This from the Venerable Henepola Gutaratana: "Repeated practice in meditation establishes this function as a mental habit which then carries over into the rest of your life. A serious meditator pays bare attention to occurrences all the time, day in, day out, whether formally sitting in meditation or not. When you are meditating, then your focus will be the formal object of meditation. If you are not in formal meditation, it will be just a pure application of bare attention itself, just a pure noticing of whatever comes up without getting involved. Meditation is at one and the same time both bare attention itself and the function of reminding us to pay bare attention if we have ceased to do so."
This has only recently begun to make sense to me. When I meditate, I'm trying to become aware of a thought that's trying to pop into my mind the split second before I actually think that thought. This is not natural or intuitive. I prefer to put myself either in the category of "I'm paying attention to my breath" or "I'm thinking about this thing." I am also very aware of external sounds which compel me to quickly construct a story, a narrative, around the sound. Sometimes the sounds are soothing (e.g., waves rolling onto the beach) and a perfectly acceptable meditation technique is just to listen to the sounds while trying to remain present. Sometimes they're jarring and disruptive (e.g., someone running a leaf blower so that they can corral every fucking leaf within a hundred miles of their property line) in a way that reminds the meditator they can meditate somewhere quieter. Mindfulness, however, takes a slightly different approach: concentrate on your breath or think a thought or perceive the thought right before it reaches your consciousness. The first two actions make perfect sense while the last . . . action? . . . condition? . . . is in the realm of some New Age hippie crap and more of a sense than an action.

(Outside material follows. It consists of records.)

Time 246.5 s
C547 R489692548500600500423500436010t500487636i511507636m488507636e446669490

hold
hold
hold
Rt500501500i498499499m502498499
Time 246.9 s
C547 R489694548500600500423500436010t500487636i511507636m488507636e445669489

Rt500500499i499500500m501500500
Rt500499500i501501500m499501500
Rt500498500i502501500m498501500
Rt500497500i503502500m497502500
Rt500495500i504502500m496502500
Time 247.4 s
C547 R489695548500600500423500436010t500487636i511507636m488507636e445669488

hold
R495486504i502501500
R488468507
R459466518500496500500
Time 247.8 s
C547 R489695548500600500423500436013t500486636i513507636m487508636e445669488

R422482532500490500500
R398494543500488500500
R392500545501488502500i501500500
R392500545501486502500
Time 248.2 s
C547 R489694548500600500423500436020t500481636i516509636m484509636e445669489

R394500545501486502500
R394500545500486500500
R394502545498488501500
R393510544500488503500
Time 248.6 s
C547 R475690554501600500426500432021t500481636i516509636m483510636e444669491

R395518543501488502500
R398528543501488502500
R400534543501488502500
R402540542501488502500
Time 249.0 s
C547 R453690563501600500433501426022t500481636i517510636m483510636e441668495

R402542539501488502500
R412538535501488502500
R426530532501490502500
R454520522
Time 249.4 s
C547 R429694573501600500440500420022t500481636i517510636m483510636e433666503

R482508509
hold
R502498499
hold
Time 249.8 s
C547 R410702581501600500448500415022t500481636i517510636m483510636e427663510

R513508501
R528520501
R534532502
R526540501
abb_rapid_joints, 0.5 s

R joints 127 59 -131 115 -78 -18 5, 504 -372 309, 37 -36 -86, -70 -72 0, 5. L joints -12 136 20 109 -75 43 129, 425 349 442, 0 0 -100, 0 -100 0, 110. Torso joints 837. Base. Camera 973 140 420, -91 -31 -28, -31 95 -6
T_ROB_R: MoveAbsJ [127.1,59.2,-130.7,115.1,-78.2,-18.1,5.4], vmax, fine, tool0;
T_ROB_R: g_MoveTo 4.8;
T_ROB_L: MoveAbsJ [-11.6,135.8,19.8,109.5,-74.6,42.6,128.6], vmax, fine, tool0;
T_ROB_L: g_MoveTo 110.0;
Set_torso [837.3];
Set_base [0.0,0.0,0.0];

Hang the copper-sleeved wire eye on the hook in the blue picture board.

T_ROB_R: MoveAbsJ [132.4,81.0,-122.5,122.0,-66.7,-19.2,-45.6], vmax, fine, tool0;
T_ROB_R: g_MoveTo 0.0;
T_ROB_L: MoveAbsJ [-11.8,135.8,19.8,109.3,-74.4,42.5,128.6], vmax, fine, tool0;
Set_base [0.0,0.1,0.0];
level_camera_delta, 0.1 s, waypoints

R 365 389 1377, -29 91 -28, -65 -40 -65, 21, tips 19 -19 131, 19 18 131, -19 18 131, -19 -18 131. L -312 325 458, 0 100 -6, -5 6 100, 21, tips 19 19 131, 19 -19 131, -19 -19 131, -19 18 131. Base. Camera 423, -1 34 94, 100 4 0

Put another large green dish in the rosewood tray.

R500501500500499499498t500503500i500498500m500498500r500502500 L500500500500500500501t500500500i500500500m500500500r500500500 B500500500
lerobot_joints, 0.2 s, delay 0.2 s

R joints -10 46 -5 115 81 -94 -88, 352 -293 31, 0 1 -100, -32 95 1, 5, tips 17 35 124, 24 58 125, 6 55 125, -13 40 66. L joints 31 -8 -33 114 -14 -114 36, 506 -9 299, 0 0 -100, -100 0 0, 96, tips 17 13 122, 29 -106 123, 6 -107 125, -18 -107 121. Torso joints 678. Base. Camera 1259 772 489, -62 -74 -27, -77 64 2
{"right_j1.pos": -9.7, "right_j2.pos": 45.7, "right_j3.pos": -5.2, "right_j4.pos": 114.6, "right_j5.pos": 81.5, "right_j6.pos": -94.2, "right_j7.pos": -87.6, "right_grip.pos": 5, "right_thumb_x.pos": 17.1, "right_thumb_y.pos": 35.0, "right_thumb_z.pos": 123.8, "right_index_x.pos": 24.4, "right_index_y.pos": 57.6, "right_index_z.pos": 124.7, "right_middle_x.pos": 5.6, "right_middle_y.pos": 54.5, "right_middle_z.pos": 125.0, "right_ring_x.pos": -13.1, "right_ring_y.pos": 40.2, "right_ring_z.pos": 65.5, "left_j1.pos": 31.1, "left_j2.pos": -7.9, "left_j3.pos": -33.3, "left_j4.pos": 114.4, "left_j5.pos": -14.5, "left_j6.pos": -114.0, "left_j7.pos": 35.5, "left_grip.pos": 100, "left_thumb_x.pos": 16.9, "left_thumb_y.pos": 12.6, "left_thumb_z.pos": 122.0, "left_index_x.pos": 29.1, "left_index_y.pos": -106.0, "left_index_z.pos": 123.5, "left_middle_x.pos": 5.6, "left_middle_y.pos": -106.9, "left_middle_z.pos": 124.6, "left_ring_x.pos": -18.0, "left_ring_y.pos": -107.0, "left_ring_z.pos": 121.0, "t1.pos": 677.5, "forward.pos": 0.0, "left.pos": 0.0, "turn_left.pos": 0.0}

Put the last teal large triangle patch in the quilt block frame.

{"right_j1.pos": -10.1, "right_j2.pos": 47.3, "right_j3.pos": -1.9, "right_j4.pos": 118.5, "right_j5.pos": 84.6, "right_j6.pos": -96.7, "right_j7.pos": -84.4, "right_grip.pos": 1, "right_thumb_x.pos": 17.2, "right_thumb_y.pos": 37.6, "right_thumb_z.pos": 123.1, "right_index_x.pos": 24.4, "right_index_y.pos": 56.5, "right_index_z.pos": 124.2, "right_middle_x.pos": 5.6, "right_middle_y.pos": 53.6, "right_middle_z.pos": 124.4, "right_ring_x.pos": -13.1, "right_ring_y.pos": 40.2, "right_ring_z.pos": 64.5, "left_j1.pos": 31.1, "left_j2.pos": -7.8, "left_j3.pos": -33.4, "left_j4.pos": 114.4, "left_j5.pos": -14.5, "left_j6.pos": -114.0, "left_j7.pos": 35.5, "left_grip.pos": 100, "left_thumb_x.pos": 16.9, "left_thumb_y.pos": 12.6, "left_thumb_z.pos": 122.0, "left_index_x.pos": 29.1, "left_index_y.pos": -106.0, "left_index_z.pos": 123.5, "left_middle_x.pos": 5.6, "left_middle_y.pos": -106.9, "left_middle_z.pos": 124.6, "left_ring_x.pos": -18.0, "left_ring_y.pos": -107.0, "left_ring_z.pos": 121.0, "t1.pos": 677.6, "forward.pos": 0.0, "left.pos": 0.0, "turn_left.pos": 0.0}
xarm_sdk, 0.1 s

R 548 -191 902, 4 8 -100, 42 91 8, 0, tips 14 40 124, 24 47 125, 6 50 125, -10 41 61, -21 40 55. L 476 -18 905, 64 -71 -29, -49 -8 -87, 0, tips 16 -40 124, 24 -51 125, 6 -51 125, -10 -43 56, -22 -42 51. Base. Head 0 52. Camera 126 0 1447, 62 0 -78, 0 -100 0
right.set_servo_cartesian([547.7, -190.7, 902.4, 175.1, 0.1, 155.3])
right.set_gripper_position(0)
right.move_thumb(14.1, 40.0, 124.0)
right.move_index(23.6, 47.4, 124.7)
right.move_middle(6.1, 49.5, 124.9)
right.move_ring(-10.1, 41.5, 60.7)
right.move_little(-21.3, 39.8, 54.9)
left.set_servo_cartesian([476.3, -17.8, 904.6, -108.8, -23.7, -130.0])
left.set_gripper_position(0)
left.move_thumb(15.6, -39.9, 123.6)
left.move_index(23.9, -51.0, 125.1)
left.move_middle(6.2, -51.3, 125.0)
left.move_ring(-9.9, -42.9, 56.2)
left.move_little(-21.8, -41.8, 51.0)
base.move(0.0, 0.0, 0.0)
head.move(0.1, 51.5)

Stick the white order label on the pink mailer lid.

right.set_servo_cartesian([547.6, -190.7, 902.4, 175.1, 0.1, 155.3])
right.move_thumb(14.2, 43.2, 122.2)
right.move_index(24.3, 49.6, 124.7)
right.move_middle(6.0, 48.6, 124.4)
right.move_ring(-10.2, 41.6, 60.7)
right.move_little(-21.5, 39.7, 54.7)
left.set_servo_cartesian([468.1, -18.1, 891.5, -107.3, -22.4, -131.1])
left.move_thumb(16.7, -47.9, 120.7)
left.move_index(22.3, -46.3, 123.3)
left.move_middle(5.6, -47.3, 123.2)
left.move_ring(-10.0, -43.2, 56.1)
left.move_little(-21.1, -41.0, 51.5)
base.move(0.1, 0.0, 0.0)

As with many things in my life I have found that when I try my best at something I don't naturally want to do then I act in a kind, satisfying, healthy manner in my real, human life. When I'm having a frustrating meditation session I find myself thinking: "What a waste of my valuable time." Then, sometime later, I'll respond in a way that surprises myself, and this I attribute partially to my practice. For instance, when someone honks their car horn at me I used to either get angry and react furiously or it would upset me, their behavior would upset me, and I'd internalize it and carry it with me the rest of the day. Now I quickly decide if I'm at fault and, if so, I wave an apology at the other driver, or I shrug it off and let it go immediately. I don't internalize the behavior of someone else. The nice thing, of course, is that I don't spend 50% of my time behind the wheel of a car driving like an asshole so it's uncommon when someone expresses auditory displeasure with me.
That's the good thing. There's probably a bad thing in there, too, but I can't remember what it is.